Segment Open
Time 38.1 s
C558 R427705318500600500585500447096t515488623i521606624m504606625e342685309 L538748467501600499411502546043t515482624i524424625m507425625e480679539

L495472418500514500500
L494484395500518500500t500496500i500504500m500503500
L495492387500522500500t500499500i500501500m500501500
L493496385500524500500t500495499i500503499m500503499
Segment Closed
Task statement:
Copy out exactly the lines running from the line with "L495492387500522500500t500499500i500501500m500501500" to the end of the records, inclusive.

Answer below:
L495492387500522500500t500499500i500501500m500501500
L493496385500524500500t500495499i500503499m500503499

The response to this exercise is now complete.